Unveiling bioanalytical datasets for the successful development of ADCs

[00:09] Emma Hall: Hello, and welcome to our podcast episode exploring bioanalytical datasets for the successful development of ADCs, sponsored by QPS. I’m your host, Emma Hall, and today I’m joined by Daniel Schulz-Jander, a Senior Director of Bioanalysis Mass Spectrometry at QPS Netherlands, where his team supports small and large molecule bioanalysis with LC–MS, as well as ICP–MS. Thank you very much for joining us, Daniel.

[00:39] Emma Hall: To kick us off, please could you introduce yourself and your role? 

[00:43] Daniel Schulz-Jander: Yes. Thank you so much for giving me the opportunity to share my experiences and what we do at QPS. I’ve been with QPS about 3 years, leading teams that support, as you mentioned, bioanalysis for small and large molecules. What does that mean? We do rapid development, we do validations and then we do sample analysis for bodily fluids, as well as tissues for pre-clinical studies, and provide support for the development of, in this case, antibody drug conjugates (ADCs). But any large molecule or small molecule, we [also] analyze. We also do elemental analysis where we utilize ICP–MS.

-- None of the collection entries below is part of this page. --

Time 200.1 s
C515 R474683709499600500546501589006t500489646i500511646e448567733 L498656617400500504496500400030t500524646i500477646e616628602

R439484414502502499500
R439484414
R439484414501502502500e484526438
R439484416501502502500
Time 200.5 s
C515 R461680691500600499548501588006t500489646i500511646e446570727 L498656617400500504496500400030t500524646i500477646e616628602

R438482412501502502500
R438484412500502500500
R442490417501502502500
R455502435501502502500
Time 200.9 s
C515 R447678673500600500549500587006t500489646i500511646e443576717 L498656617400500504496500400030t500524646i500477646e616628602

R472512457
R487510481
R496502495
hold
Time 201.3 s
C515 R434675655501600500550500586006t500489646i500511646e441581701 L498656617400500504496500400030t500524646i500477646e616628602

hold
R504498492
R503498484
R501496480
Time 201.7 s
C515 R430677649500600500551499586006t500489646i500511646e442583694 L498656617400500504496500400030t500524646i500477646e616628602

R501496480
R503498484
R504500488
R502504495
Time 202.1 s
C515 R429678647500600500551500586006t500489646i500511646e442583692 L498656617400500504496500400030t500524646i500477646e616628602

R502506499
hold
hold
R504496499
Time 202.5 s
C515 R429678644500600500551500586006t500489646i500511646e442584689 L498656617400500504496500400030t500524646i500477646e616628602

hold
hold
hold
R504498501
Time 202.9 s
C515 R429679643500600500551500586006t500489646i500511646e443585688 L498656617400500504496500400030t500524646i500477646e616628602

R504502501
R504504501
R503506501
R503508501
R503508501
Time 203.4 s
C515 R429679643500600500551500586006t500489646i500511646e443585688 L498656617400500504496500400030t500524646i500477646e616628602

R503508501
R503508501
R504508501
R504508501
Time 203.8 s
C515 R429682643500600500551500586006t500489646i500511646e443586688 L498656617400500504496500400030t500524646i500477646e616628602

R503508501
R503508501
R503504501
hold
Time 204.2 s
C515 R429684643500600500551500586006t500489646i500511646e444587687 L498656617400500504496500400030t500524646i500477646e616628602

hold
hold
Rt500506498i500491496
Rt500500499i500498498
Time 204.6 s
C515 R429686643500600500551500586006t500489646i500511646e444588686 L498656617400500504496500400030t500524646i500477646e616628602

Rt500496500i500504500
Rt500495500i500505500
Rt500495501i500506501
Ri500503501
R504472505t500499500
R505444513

[01:30] Emma Hall: In your World ADC London talk, you discussed unveiling the diverse and complex bioanalytical dataset needs for the successful development of ADCs. Could you explain a little bit more about what this involves?

[01:42] Daniel Schulz-Jander: Sure. So, ADCs are complex, and complex is a kind of undefined word of mystery. But in classical bioanalysis, we would analyze a small molecule, and determine the concentration and concentration time profile, and that will be the end of it. However, for ADCs, we are in a much more complex setup where we have a drug, [which] is called the payload in an ADC case, and then we have an antibody that targets the specific cells that are in need [of] being treated, so to speak. In this case, killed.

To induce apoptosis, the payload is attached to the ADC. This construct then has many parameters that can be determined to characterize this particular medicine. We typically determine the total antibody, where we look at the amount of antibodies that are floating in the bodily fluids. Then, we look at a slightly different parameter, which is called total ADC, so total ADC. So that is slightly different. That requires that the antibody still has the payload attached to it. We do that very specifically with our assets, and we’ll get into that a little later.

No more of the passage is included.